Question

Shape of \(\mathrm{RBC}\) in mammal is (a) Oval (b) Biconvex (c) Biconcave (d) Flattened

Short answer

The shape of Red Blood Cells (RBC) in mammals is biconcave.

Step-by-step solution

Identify the Shape of Red Blood Cells (RBCs)

Red Blood Cells in mammals have a particular shape that is unique and designed for their functions. To identify the correct shape, recall what you have learned in biology about the shape of mammalian RBCs.

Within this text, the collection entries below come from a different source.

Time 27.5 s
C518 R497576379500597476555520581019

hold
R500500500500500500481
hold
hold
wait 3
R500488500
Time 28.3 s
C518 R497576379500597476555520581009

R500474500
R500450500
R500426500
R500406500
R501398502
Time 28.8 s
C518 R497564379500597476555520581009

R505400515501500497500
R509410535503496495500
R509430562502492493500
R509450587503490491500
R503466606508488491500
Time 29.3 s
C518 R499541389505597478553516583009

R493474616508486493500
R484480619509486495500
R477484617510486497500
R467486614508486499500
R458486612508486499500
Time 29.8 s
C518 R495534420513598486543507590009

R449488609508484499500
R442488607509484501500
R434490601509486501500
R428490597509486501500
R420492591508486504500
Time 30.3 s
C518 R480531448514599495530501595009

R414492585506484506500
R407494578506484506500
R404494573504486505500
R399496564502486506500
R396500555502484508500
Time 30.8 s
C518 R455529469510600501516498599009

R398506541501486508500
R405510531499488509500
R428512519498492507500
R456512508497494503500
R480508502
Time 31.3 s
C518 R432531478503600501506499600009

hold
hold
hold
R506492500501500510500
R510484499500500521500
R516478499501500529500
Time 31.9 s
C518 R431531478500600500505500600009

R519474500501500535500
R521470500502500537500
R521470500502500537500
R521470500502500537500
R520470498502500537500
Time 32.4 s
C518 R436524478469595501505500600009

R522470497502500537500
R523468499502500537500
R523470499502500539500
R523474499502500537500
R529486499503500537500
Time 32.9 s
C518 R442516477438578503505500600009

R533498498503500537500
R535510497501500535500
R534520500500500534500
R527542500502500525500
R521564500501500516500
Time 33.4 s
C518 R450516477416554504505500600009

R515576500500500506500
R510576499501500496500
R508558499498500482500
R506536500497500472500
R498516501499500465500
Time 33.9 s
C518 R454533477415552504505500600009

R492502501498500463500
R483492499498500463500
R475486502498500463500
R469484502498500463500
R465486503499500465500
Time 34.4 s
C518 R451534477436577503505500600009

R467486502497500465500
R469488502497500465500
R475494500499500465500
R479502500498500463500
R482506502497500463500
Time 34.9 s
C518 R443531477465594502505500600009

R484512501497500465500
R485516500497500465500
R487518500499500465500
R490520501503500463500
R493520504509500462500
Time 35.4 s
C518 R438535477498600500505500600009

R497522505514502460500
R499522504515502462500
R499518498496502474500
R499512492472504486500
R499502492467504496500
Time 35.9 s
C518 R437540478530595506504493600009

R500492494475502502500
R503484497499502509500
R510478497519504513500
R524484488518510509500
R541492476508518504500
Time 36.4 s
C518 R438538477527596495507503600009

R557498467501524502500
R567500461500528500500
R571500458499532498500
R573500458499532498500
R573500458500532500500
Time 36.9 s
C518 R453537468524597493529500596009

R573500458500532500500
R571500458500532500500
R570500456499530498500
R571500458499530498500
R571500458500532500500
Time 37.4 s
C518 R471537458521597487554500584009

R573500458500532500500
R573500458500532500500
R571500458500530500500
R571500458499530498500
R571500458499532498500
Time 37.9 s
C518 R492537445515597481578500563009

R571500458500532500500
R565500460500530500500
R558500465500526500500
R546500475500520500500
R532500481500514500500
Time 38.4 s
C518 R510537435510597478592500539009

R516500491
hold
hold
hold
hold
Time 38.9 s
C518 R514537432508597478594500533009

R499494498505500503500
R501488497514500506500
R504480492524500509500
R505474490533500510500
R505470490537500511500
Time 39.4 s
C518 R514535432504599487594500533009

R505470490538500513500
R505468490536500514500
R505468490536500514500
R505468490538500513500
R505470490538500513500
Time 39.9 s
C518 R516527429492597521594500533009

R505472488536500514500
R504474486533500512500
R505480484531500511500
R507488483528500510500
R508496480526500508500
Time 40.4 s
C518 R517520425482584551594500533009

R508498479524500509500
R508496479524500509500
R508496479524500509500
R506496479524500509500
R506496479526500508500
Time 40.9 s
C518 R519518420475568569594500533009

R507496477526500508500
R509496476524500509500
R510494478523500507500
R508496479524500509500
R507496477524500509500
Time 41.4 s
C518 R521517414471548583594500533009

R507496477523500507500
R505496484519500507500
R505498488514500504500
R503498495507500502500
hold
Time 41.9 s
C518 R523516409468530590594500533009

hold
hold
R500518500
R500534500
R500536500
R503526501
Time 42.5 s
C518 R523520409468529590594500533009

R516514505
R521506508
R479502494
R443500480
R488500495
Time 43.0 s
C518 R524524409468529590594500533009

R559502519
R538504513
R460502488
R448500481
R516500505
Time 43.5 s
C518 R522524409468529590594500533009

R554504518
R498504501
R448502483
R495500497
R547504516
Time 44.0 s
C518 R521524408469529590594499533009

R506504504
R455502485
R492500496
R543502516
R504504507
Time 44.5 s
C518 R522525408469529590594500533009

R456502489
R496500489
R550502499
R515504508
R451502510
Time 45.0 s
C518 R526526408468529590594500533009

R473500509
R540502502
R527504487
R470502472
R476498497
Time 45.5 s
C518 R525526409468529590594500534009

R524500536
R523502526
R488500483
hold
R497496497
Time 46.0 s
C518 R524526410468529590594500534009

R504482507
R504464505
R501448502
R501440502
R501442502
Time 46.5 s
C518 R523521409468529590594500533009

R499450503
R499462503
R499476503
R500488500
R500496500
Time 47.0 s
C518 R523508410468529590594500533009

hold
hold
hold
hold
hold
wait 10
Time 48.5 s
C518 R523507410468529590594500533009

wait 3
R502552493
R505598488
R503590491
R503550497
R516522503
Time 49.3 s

Compare with Possible Answers

With the recalled knowledge about the shape of mammalian red blood cells, compare it with the shapes provided in the options: Oval, Biconvex, Biconcave, and Flattened.

Select the Correct Answer

Red Blood Cells (RBCs) in mammals are biconcave, allowing them to maximize their surface area for oxygen carry. So, the correct answer is: Biconcave.

Key concepts

Red Blood Cells

One of the most intriguing components of human biology is the red blood cell (RBC), also known as erythrocytes. These tiny, yet vital cells have the primary function of transporting oxygen from the lungs to various tissues in the body and transporting carbon dioxide back to the lungs for exhalation. Their distinct biconcave shape—a round disk that is concave on both sides—plays a pivotal role in this function. This unique design creates a larger surface area relative to the cell's volume, enhancing the efficiency of gas exchange. Additionally, this shape allows RBCs to bend and flex as they navigate through the narrow passages of the body's capillary networks.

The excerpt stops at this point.